Searching the Web UVA - 1597

語言: CN / TW / HK

  The word “search engine” may not be strange to you. Generally speaking, a search engine searches the web pages available in the Internet, extracts and organizes the information and responds to users’ queries with the most relevant pages. World famous search engines, like GOOGLE, have become very important tools for us to use when we visit the web. Such conversations are now common in our daily life:

“What does the word like ∗ ∗ ∗ ∗ ∗∗ mean?”
“Um. . . I am not sure, just google it.”

  In this problem, you are required to construct a small search engine. Sounds impossible, does it? Don’t worry, here is a tutorial teaching you how to organize large collection of texts efficiently and respond to queries quickly step by step. You don’t need to worry about the fetching process of web pages, all the web pages are provided to you in text format as the input data. Besides, a lot of queries are also provided to validate your system.

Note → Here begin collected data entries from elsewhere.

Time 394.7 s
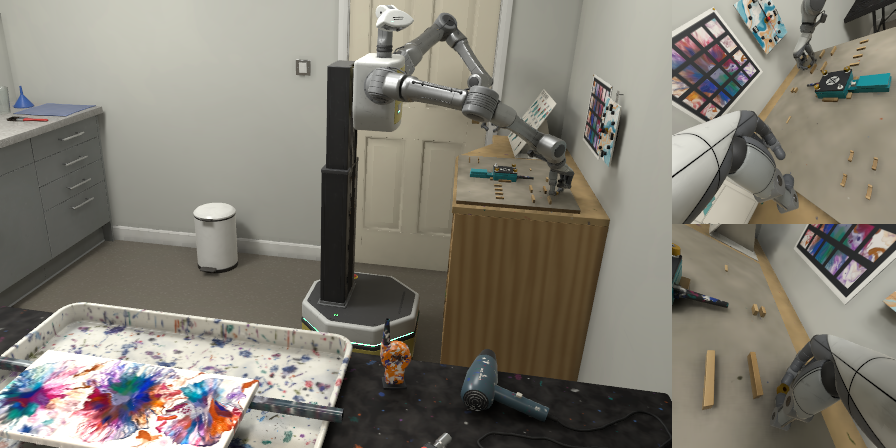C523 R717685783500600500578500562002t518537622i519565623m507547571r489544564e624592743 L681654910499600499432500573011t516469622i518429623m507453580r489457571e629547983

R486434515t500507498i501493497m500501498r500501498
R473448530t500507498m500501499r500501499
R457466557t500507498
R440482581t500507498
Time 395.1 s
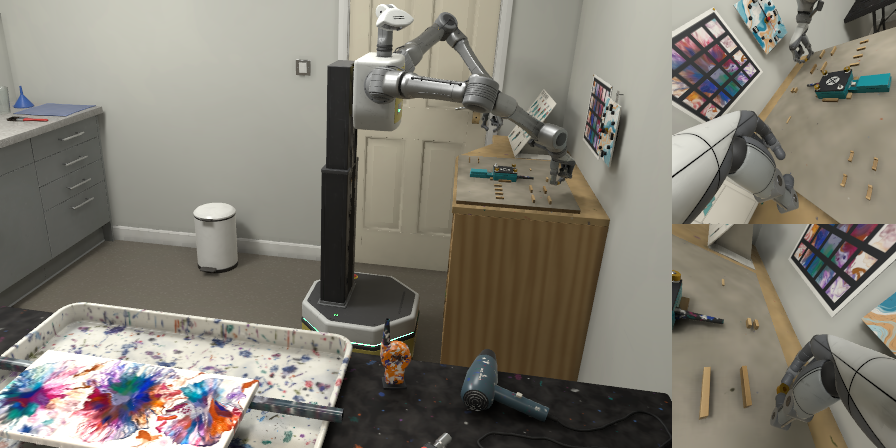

  Modern search engines use a technique called inversion for dealing with very large sets of documents. The method relies on the construction of a data structure, called an inverted index, which associates terms (words) to their occurrences in the collection of documents. The set of terms of interest is called the vocabulary, denoted as V . In its simplest form, an inverted index is a dictionary where each search key is a term ω ∈ V . The associated value b(ω) is a pointer to an additional intermediate data structure, called a bucket. The bucket associated with a certain term ω is essentially a list of pointers marking all the occurrences of ω in the text collection. Each entry in each bucket simply consists of the document identifier (DID), the ordinal number of the document within the collection and the ordinal line number of the term’s occurrence within the document.

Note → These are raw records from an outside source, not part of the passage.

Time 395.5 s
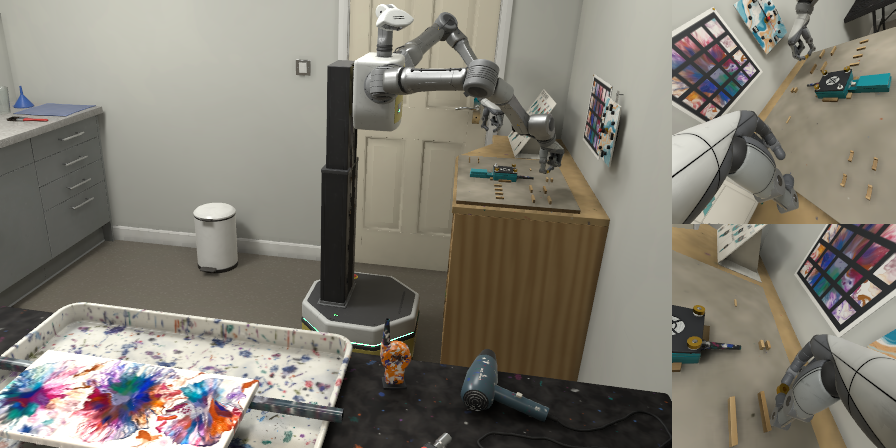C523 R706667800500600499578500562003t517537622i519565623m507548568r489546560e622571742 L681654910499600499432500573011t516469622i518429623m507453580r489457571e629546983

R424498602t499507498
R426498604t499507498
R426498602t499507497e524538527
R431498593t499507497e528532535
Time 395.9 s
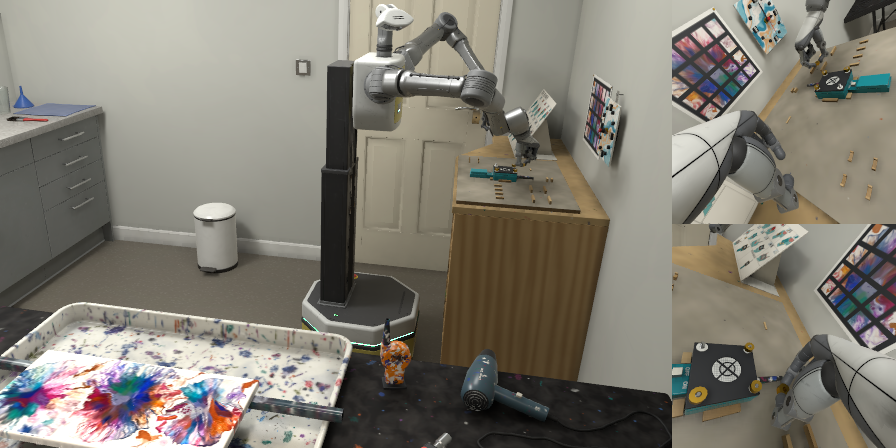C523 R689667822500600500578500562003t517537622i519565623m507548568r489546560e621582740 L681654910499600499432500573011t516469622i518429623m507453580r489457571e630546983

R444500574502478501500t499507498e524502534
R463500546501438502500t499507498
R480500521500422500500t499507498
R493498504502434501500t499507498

  Let’s take Figure-1 for an example, which describes the general structure. Assuming that we only have three documents to handle, shown at the right part in Figure-1; first we need to tokenize the text for words (blank, punctuations and other non-alphabetic characters are used to separate words) and construct our vocabulary from terms occurring in the documents. For simplicity, we don’t need to consider any phrases, only a single word as a term. Furthermore, the terms are case-insensitive (e.g. we consider “book” and “Book” to be the same term) and we don’t consider any morphological variants (e.g. we consider “books” and “book”, “protected” and “protect” to be different terms) and hyphenated words (e.g. “middle-class” is not a single term, but separated into 2 terms “middle” and “class” by the hyphen). The vocabulary is shown at the left part in Figure-1. Each term of the vocabulary has a pointer to its bucket. The collection of the buckets is shown at the middle part in Figure-1. Each item in a bucket records the DID of the term’s occurrence.

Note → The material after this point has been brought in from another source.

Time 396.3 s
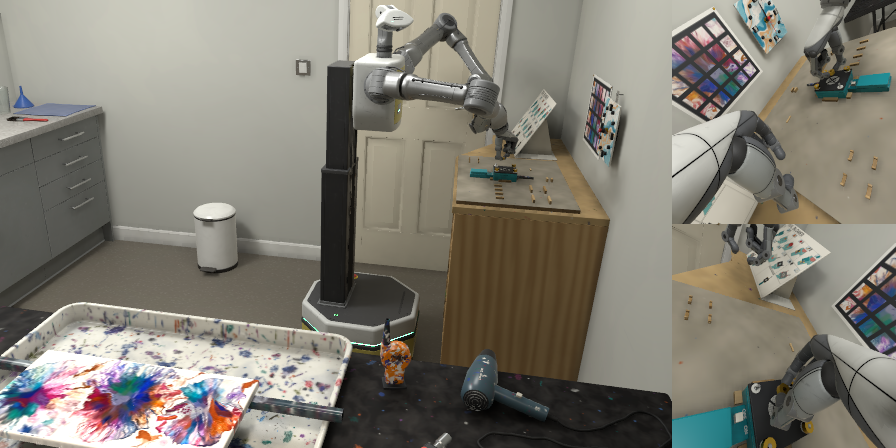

  After constructing the whole inverted index structure, we may apply it to the queries. The query is in any of the following formats:

term
term AND term
term OR term
NOT term

  A single term can be combined by Boolean operators: ‘AND’, ‘OR’ and ‘NOT’ (‘term1 AND term2’ means to query the documents including term1 and term2; ‘term1 OR term2’ means to query the documents including term1 or term2; ‘NOT term1’ means to query the documents not including term1). Terms are single words as defined above. You are guaranteed that no non-alphabetic characters appear in a term, and all the terms are in lowercase. Furthermore, some meaningless stop words (common words such as articles, prepositions, and adverbs, specified to be “the, a, to, and, or, not” in our problem) will not appear in the query, either.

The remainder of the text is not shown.